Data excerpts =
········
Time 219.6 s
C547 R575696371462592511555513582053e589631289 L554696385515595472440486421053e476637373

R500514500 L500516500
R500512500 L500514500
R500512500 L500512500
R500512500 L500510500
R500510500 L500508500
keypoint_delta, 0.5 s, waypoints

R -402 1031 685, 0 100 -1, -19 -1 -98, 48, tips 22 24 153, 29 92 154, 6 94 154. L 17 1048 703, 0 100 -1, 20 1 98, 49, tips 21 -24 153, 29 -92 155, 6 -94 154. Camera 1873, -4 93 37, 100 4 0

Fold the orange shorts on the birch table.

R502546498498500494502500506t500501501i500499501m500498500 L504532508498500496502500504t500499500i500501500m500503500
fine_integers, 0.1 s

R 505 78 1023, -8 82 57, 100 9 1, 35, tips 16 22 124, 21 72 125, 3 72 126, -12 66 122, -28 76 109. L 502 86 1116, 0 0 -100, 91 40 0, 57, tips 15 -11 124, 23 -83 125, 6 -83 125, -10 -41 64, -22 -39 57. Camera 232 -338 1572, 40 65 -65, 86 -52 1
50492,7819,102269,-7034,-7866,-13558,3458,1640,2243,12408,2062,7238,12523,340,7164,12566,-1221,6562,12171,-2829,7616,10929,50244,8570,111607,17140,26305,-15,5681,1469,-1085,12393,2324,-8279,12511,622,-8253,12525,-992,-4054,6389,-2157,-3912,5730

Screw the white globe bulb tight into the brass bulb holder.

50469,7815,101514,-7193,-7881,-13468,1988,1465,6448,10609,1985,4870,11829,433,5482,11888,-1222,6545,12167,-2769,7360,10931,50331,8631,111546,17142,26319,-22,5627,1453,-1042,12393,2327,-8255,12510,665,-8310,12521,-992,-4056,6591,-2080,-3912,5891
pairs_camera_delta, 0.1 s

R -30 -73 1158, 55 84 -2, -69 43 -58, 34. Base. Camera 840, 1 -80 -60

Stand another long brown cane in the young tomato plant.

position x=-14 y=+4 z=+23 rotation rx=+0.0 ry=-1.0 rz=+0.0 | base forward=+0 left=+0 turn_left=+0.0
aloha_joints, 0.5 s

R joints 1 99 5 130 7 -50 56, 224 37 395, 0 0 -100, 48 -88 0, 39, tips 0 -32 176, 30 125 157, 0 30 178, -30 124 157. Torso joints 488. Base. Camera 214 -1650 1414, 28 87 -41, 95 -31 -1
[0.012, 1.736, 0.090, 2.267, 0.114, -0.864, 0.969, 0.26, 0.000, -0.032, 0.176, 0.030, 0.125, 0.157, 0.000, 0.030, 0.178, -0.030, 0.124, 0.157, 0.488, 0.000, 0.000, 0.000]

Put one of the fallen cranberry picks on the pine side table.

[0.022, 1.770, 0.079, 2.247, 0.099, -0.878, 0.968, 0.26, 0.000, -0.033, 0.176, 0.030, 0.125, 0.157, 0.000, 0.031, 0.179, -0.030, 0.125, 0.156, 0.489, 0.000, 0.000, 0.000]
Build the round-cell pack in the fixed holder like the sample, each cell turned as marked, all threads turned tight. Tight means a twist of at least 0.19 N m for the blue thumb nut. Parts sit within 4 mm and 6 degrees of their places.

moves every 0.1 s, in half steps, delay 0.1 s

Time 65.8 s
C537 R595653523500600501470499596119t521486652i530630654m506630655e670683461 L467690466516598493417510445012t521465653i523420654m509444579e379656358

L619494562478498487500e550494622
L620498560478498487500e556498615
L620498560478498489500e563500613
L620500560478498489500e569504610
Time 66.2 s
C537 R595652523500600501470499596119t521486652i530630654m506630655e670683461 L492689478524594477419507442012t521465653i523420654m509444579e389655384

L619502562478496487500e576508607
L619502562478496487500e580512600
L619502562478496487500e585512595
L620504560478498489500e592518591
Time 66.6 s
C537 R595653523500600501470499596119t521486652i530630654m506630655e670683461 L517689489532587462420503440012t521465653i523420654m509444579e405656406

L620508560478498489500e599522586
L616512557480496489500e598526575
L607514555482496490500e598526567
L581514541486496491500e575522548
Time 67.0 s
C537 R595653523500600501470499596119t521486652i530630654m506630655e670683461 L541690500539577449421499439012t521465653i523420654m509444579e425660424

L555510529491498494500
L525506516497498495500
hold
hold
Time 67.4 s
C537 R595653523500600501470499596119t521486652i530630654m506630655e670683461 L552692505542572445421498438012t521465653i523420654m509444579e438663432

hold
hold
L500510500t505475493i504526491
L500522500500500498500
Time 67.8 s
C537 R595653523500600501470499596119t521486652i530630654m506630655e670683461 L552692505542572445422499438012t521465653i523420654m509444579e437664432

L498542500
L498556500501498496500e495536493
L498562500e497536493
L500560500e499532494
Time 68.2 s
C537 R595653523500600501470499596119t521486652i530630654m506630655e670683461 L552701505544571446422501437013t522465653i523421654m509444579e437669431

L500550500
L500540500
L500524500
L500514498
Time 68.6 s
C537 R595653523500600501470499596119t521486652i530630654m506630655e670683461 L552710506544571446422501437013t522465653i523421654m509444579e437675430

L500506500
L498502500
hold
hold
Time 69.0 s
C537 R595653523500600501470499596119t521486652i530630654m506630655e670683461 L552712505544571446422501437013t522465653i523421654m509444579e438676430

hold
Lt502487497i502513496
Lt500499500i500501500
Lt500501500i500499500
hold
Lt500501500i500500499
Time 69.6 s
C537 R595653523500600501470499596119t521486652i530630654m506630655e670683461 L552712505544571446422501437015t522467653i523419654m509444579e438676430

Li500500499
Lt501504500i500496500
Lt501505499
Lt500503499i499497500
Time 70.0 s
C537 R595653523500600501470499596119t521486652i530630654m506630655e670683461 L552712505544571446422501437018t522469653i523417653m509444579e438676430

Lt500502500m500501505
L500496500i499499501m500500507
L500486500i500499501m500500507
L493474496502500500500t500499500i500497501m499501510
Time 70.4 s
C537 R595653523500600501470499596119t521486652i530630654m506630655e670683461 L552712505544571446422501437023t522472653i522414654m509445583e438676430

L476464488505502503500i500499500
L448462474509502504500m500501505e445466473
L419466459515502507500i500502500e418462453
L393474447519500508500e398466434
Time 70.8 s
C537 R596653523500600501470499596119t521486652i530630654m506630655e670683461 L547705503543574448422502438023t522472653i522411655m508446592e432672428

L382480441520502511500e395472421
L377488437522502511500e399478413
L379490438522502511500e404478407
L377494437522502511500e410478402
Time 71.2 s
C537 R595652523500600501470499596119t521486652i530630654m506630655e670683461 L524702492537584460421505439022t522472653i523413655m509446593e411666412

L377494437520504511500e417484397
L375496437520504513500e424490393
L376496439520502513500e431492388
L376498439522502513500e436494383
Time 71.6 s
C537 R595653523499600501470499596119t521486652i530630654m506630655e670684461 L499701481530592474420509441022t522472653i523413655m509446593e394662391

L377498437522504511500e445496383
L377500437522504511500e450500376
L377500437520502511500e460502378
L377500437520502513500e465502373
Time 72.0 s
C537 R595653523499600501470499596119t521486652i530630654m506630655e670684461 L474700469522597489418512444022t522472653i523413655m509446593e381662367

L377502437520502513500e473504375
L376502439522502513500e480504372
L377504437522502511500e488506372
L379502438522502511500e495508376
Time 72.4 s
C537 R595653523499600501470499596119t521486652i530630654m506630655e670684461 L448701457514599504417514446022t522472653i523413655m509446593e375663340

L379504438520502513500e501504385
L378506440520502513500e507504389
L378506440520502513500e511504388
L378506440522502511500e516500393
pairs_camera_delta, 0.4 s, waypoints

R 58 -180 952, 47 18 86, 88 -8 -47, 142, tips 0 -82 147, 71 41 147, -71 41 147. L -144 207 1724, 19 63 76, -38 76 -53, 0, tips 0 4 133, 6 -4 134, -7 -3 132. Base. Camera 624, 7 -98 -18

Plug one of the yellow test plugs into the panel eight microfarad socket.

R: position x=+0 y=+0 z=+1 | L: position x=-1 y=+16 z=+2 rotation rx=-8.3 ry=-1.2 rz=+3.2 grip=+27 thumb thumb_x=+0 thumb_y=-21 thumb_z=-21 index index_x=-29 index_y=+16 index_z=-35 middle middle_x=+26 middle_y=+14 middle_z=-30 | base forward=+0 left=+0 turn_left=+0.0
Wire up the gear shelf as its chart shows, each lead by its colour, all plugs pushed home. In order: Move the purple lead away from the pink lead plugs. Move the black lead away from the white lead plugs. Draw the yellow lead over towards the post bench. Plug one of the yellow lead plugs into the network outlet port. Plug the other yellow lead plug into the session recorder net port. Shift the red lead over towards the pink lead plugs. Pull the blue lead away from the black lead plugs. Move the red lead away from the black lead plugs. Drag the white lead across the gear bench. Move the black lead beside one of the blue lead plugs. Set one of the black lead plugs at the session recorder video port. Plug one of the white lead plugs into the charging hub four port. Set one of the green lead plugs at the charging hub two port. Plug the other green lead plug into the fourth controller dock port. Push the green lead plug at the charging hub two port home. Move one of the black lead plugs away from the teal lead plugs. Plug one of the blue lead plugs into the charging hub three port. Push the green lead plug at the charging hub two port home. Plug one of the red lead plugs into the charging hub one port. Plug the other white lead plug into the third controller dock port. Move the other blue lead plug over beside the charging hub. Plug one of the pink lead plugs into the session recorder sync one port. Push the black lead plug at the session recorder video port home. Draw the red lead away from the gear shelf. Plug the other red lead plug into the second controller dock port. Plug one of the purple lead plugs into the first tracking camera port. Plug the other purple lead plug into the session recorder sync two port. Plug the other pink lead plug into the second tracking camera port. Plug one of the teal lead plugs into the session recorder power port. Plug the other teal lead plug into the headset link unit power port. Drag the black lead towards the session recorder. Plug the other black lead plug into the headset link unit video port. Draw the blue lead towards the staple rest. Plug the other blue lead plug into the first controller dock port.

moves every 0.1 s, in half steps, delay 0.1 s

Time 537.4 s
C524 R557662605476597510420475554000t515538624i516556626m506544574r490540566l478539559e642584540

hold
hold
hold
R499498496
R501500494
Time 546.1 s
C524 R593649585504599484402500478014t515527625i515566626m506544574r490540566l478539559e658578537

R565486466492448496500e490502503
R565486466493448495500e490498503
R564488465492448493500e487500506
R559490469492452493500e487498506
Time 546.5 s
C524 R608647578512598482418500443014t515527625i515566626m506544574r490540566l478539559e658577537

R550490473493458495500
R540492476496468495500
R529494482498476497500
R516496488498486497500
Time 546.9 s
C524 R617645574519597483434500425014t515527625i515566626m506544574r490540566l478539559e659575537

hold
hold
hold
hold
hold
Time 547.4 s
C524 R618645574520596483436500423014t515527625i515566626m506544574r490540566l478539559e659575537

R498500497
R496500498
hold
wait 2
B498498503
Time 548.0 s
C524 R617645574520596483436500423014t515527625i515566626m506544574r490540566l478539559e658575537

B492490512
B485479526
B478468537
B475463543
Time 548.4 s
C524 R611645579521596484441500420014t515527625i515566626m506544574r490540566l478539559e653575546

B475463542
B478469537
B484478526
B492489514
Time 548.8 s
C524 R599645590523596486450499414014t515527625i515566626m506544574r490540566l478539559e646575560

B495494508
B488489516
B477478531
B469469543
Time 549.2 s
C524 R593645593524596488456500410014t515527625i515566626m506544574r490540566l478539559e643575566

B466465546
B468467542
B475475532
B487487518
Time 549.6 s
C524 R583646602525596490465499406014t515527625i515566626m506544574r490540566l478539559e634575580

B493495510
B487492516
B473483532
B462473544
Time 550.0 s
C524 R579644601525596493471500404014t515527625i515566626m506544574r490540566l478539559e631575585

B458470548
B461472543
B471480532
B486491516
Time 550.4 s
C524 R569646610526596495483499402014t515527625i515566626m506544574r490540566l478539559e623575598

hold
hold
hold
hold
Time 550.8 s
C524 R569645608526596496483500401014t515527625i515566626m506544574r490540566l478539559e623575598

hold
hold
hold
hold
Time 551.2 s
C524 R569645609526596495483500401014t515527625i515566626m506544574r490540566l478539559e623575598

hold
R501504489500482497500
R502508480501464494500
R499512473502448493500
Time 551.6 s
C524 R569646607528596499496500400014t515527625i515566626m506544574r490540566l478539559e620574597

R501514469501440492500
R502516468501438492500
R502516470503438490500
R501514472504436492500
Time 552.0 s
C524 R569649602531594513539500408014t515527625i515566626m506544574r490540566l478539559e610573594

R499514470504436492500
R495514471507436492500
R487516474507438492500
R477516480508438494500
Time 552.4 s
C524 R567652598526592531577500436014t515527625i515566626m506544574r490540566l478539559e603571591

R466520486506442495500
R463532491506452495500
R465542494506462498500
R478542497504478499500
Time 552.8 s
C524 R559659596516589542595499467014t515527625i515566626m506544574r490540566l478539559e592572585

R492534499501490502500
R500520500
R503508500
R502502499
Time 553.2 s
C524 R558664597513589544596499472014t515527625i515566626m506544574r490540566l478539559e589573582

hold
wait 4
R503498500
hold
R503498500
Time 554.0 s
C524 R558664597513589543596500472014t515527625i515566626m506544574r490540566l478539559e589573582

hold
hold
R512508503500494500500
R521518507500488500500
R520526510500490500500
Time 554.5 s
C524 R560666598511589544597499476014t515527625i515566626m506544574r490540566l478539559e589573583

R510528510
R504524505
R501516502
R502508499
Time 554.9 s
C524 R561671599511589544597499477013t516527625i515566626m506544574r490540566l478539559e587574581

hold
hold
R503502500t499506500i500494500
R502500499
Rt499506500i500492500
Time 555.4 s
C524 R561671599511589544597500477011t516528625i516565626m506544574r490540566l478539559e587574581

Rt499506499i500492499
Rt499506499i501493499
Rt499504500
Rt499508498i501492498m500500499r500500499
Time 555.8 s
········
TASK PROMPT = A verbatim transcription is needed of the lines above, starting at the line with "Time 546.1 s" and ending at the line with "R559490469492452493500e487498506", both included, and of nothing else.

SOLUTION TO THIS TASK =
Time 546.1 s
C524 R593649585504599484402500478014t515527625i515566626m506544574r490540566l478539559e658578537

R565486466492448496500e490502503
R565486466493448495500e490498503
R564488465492448493500e487500506
R559490469492452493500e487498506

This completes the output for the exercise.